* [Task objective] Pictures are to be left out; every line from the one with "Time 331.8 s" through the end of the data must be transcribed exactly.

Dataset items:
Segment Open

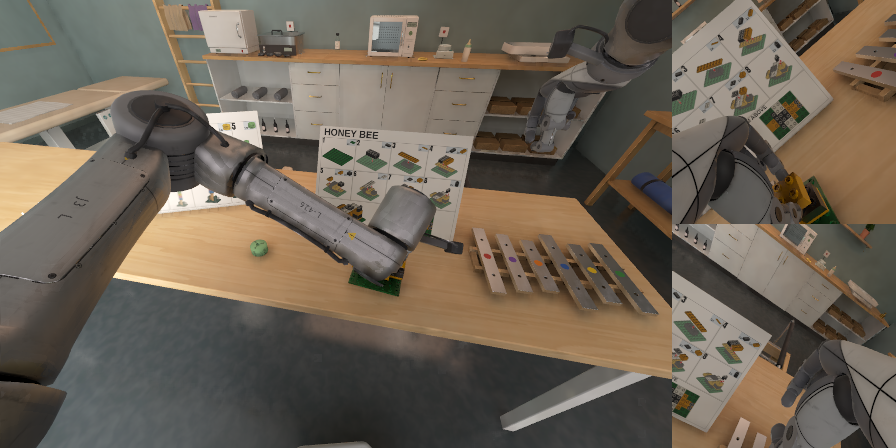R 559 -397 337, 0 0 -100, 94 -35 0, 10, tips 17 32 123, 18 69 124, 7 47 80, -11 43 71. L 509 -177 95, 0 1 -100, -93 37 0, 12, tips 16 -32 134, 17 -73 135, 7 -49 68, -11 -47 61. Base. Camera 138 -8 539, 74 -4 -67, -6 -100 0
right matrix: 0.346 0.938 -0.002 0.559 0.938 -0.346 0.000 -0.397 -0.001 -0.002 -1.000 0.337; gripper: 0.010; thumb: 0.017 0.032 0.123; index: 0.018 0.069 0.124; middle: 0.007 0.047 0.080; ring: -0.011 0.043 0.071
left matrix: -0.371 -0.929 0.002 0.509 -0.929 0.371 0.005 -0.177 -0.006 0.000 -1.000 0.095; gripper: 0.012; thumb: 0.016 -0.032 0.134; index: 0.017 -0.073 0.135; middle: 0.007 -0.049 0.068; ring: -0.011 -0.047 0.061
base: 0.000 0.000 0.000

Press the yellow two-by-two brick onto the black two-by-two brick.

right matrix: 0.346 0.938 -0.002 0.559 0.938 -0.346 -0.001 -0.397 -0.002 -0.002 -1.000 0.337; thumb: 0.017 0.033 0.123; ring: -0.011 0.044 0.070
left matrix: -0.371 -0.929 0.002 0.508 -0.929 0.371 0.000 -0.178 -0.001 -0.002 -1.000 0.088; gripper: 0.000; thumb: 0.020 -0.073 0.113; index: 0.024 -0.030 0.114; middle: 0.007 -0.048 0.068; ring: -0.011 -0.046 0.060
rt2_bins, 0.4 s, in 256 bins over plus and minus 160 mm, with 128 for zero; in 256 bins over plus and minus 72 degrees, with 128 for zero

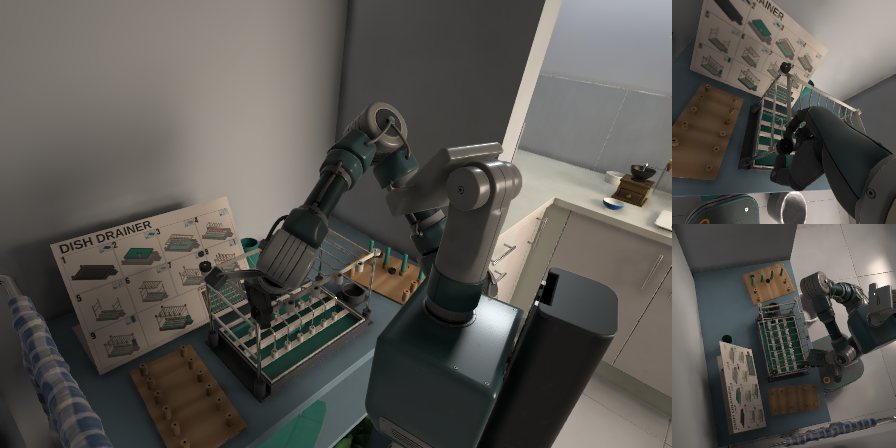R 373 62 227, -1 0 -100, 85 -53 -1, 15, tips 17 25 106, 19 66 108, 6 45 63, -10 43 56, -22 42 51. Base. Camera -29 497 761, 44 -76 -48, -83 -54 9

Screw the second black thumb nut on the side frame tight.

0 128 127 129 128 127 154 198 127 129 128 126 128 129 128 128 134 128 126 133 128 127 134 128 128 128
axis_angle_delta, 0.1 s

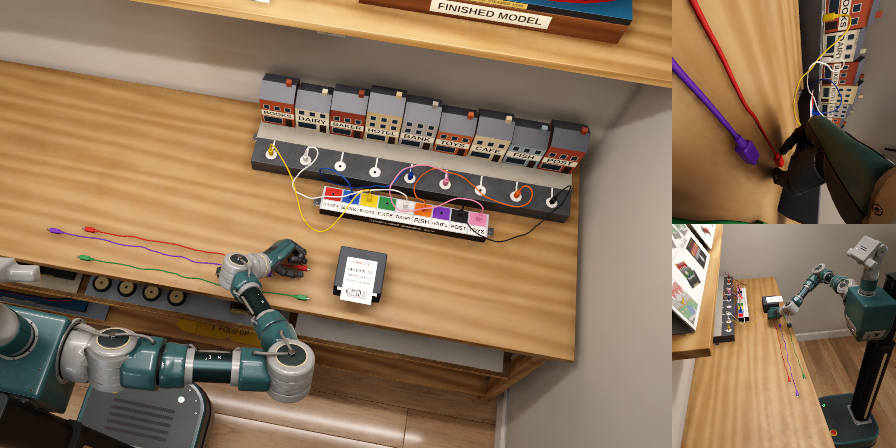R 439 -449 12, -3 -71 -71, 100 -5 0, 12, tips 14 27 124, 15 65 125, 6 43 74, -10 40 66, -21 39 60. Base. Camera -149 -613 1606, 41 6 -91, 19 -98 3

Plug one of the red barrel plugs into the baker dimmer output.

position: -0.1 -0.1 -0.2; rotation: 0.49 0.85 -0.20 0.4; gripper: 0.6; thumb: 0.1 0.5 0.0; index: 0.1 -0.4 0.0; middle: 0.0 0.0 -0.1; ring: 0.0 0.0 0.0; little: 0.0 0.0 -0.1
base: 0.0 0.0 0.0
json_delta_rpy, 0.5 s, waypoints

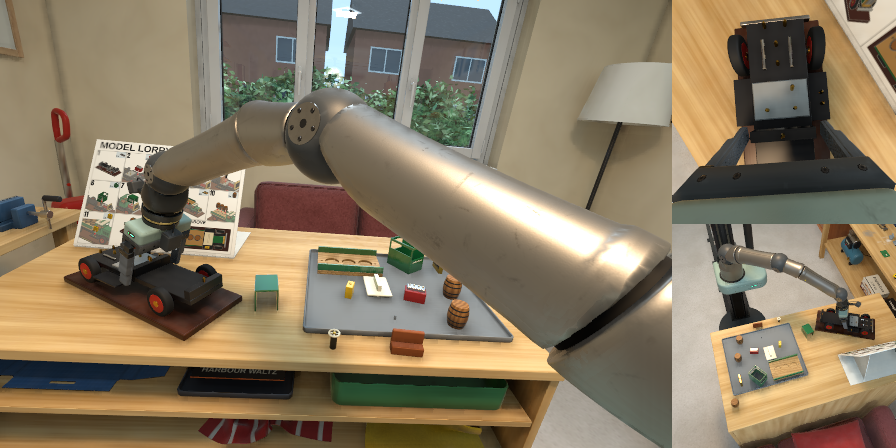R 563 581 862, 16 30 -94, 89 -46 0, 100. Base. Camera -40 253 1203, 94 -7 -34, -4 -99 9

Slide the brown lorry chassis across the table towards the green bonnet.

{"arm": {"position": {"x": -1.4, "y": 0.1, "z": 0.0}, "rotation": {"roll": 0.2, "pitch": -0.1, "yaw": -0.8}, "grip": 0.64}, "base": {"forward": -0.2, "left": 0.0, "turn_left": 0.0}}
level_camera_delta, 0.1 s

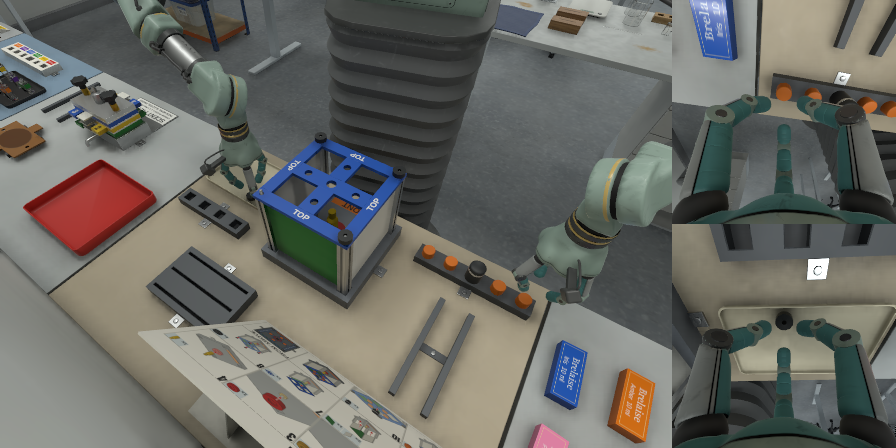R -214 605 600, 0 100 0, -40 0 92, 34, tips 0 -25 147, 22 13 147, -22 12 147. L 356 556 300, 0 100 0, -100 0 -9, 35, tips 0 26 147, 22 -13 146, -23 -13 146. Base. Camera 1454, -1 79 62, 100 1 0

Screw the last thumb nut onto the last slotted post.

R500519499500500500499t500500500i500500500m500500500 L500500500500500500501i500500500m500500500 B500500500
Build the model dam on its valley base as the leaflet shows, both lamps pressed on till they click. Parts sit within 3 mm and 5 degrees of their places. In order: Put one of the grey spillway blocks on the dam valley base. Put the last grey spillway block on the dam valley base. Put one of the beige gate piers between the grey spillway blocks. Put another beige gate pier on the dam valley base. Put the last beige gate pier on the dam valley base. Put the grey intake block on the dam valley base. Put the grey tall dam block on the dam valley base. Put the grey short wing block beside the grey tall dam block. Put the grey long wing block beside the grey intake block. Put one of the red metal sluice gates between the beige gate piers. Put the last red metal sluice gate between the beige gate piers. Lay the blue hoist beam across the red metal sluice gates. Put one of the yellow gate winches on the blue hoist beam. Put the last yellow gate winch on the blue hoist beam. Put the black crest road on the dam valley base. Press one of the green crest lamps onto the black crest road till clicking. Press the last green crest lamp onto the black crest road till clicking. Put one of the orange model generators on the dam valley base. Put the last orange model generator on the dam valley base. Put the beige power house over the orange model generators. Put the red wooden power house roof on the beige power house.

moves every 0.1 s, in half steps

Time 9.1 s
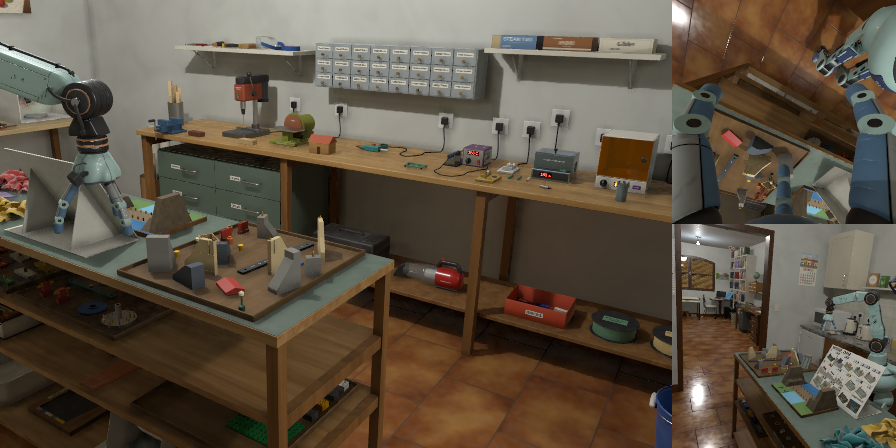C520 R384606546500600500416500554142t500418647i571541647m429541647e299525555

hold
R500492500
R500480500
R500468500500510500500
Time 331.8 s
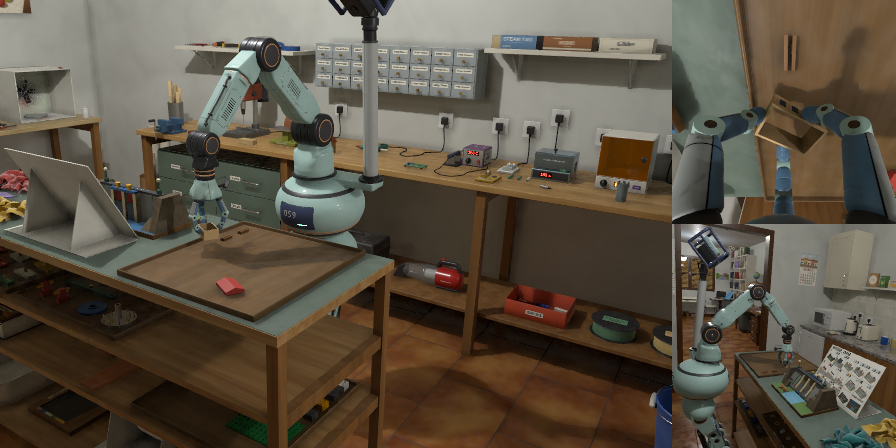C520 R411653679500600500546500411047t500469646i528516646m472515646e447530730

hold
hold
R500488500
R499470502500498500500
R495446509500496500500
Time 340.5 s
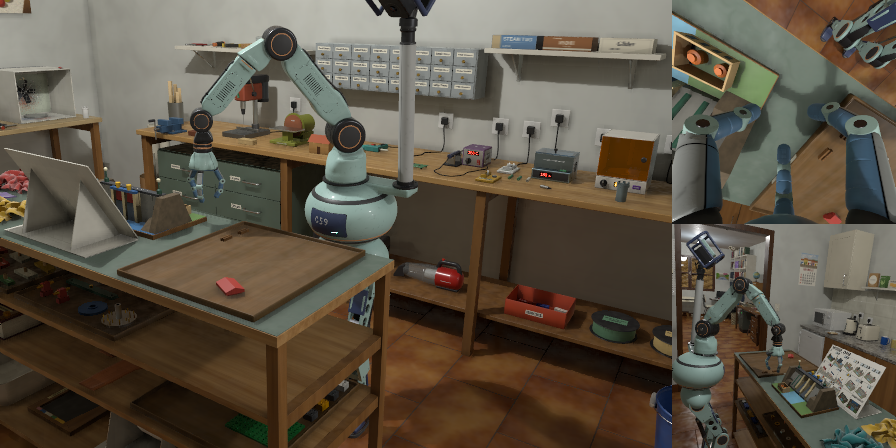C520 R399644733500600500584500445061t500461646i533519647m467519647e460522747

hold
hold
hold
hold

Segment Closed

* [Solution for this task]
Time 331.8 s
C520 R411653679500600500546500411047t500469646i528516646m472515646e447530730

hold
hold
R500488500
R499470502500498500500
R495446509500496500500
Time 340.5 s
C520 R399644733500600500584500445061t500461646i533519647m467519647e460522747

hold
hold
hold
hold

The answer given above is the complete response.